Week of 210906
WLCG Operations Call details
- For remote participation we use Zoom: https://cern.zoom.us/j/99591482961
- The pass code is provided on the
wlcg-operations
list.
- You can contact the
wlcg-ops-coord-chairpeople
list (at cern.ch
) if you do not manage to subscribe.
General Information
- The purpose of the meeting is:
- to report significant operational issues (i.e. issues which can or did degrade experiment or site operations) which are ongoing or were resolved after the previous meeting;
- to announce or schedule interventions at Tier-1 sites;
- to inform about recent or upcoming changes in the experiment activities or systems having a visible impact on sites;
- to provide important news about the middleware;
- to communicate any other information considered interesting for WLCG operations.
- The meeting should run from 15:00 Geneva time until 15:20, exceptionally to 15:30.
- The SCOD rota for the next few weeks is at ScodRota
- Whenever a particular topic needs to be discussed at the operations meeting requiring information from sites or experiments, it is highly recommended to announce it by email to wlcg-scod@cernSPAMNOTNOSPAMPLEASE.ch to allow the SCOD to make sure that the relevant parties have the time to collect the required information, or invite the right people at the meeting.
Best practices for scheduled downtimes
Monday
Attendance:
- local:
- remote: Alberto (monitoring), Andrew (TRIUMF), Chien-De (ASGC), Christoph (CMS), Daniel (security), Daniele (CNAF), Dave (FNAL), David B (IN2P3-CC), Maarten (ALICE + WLCG), Mark (LHCb), Mihai (FTS), Pepe (PIC), Peter (ATLAS), Priyanshu (computing)
Experiments round table:
- ATLAS reports ( raw view) -
- CERN: LDAP/eGroup sync problem last week, impact included AIADM login failures, Rucio cron unavailable. No direct impact on grid production.
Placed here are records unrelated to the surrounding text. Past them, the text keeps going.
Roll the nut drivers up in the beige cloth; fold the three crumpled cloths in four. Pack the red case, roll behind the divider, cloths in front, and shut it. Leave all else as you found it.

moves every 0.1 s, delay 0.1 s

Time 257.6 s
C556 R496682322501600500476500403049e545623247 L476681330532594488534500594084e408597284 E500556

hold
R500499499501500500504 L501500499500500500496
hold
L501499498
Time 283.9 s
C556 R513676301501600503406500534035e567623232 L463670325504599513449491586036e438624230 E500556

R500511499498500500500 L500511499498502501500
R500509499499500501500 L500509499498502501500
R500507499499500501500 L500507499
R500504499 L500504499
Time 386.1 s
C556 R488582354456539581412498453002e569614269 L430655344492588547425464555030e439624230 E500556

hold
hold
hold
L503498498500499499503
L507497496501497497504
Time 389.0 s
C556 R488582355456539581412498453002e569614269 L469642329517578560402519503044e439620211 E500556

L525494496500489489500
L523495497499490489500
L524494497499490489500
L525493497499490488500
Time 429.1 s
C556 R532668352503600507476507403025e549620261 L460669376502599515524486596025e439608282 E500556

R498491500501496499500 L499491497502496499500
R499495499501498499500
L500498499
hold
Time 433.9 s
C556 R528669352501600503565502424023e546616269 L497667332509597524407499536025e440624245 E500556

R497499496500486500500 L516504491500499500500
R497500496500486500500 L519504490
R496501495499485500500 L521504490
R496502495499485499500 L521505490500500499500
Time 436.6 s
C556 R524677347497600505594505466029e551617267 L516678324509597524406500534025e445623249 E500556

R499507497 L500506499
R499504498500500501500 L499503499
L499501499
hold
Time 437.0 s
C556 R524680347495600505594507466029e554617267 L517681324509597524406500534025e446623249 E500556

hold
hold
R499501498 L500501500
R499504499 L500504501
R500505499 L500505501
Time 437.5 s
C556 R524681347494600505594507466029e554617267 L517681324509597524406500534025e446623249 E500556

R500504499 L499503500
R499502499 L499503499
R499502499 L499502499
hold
- CMS reports ( raw view) -
- Nothing major to report
- LDAP Sync issue at CERN beginning of last week
- Led to some failures in CMS internal site availability evaluation
- ALICE
- Very high activity, no issues
- New record reached: 191k concurrent jobs
- LHCb reports ( raw view) -
- Activity:
- MC and WG productions; User jobs.
- Issues:
- RAL: We found a workaround for transfer issues at RAL. Problems caused by script being sourced at RAL WNs that set GFAL (and other) env variables (GGUS:153532)
Sites / Services round table:
- ASGC:NTR
- BNL: US National Holiday (Labor Day) - last week (02-Sep 18:00 - 03-Sep 20:00 - 26 hrs) ATLAS sent to TAPE 2.1 GB/s with peaks up to 7 GB/s. This filled HPSS disk cache and site needed to be temporarily blacklisted and number of write drives increased from 4 to 10. Working with ATLAS DDM Ops to understand if this will be the norm or just exceptional. This is close to the Run 3 requirement of 2.2 GB/s.
- CNAF: NTR
- EGI:
- FNAL: NTR
- IN2P3: IN2P3-CC will be in maintenance on September 21st, a Tuesday. As usual details will be available one week before the event.
- JINR:
- KISTI:
- KIT:
- NDGF:
- NL-T1:
- Unable to attend; apologies!
- Sara-matrix did an emergency core router replacement last Thursday. The old core router had memory issues which caused problems in the traffic (including LHCOPN and LHCONE, including Nikhef's WLCG connectivity). The other core router took over most of the traffic during the maintenance, but not all. We hope the network is more stable now.
- NRC-KI:
- OSG:
- PIC: NTR
- RAL: NTR
- TRIUMF: NTR
- CERN computing services: Migrate ATLAS t0 to bare metal Migrate CMS t0 to bare metal
- CERN storage services:
- CERN databases:
- GGUS: NTR
- Monitoring:
- SiteMon draft reports for August sent to WLCG office.
- Middleware:
- A campaign will be launched shortly for sites to deploy additional
LSC
files to support new VOMS servers of the LHC experiments
- Networks: NTR
- Security: NTR
AOB: